All of this is standard, except one step: I can define the map $K:H^1(\pi;g)\to C^2(\pi;g)/image(\partial^1)$ but I don't see how to project to $H^2(\pi;g)$ without increasing the zero set, or to prove the image already lies in $H^2(\pi;g)$.

More detail: I start with the "curvature map" $F:C^1(\pi;g)\to C^2(\pi,g)$ defined (near 0) by $$F(a)(x,y)=\log(\exp(a(x))A(x)\exp(a(y))A(x)^{-1})-a(xy)$$ which locally cuts out the representations $\pi\to G$ near $A$ (i.e. $x\to \exp(a(x))A(x)$ for $a\in F^{-1}(0)$), so that $dF_0=\partial^1$. I reduce to produce $K$ as above in the usual way by splitting $C^2=image \ dF_0\oplus coker \ dF_0$, project to $image\ dF_0$ and apply the implicit function theorem. The CBH formula shows that $F(a)=\partial^1 a + \tfrac{1}{2}[a,a] +$ 3-fold and higher lie brackets.
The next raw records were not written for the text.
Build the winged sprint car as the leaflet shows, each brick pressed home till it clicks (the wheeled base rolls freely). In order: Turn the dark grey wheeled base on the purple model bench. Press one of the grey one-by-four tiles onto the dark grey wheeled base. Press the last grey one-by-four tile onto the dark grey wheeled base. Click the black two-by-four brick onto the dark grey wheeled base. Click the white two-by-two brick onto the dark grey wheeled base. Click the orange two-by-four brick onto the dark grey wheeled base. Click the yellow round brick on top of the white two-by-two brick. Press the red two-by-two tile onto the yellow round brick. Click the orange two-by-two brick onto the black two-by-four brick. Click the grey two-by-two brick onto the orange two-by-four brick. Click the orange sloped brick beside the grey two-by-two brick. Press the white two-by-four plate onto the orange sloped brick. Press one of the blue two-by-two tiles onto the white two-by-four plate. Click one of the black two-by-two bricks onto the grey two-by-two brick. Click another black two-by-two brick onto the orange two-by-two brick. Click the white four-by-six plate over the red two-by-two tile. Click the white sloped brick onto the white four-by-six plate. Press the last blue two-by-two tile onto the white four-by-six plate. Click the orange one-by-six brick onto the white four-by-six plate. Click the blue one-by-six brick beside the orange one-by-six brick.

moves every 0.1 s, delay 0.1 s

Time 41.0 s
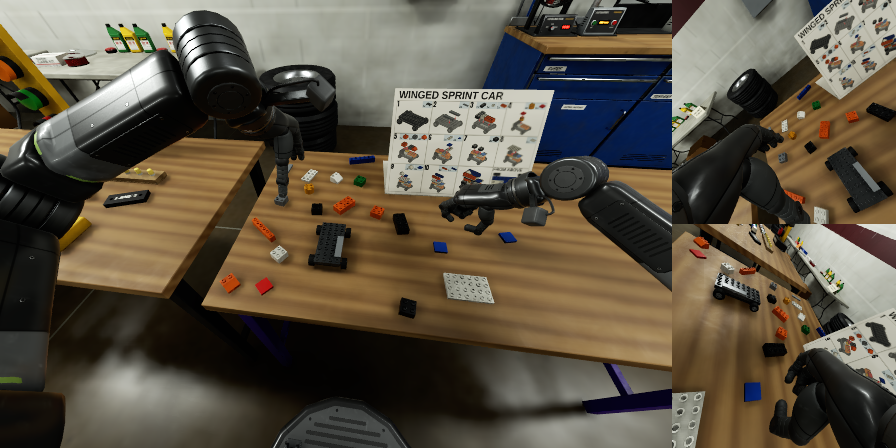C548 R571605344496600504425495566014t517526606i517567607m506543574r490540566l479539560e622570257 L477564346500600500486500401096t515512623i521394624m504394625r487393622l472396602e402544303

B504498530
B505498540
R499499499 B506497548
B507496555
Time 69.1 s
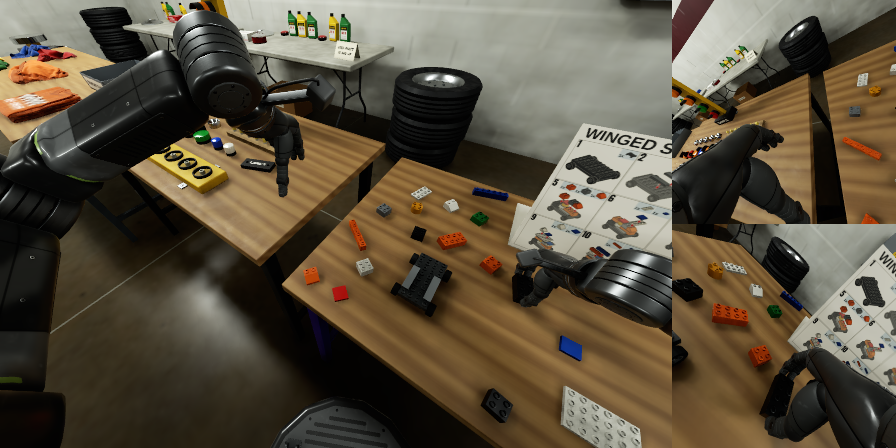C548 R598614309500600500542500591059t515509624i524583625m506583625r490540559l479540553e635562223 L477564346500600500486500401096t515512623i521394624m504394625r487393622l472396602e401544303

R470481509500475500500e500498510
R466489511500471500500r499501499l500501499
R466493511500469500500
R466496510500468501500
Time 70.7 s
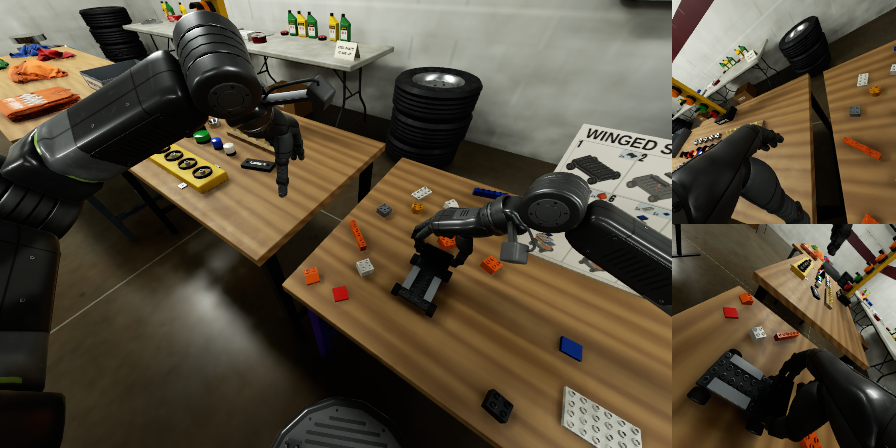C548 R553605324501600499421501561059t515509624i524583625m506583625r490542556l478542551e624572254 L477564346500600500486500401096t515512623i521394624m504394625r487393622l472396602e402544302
I know the argument with curvature and differential forms. The trick there is to use the Bianchi identity and simple estimates to adjust for the fact that the complex $0\to \Omega^0\to \Omega^1\to \Omega^2\to 0$ is not elliptic at $\Omega^2$ on a manifold of dimension $>2$.

Q: How is it done in this situation? What is the substitute for the Bianchi identity argument?

Note that working with diffl forms is not as sharp since $H^2(M;g)$ might be bigger than $H^2(\pi;g)$. One cheat is to choose a high dim'l manifold $M$ with the right fundamental group and with $H^2(M;g)=H^2(\pi;g)$, but surely there is a purely algebraic argument with the bar complex I'm not seeing.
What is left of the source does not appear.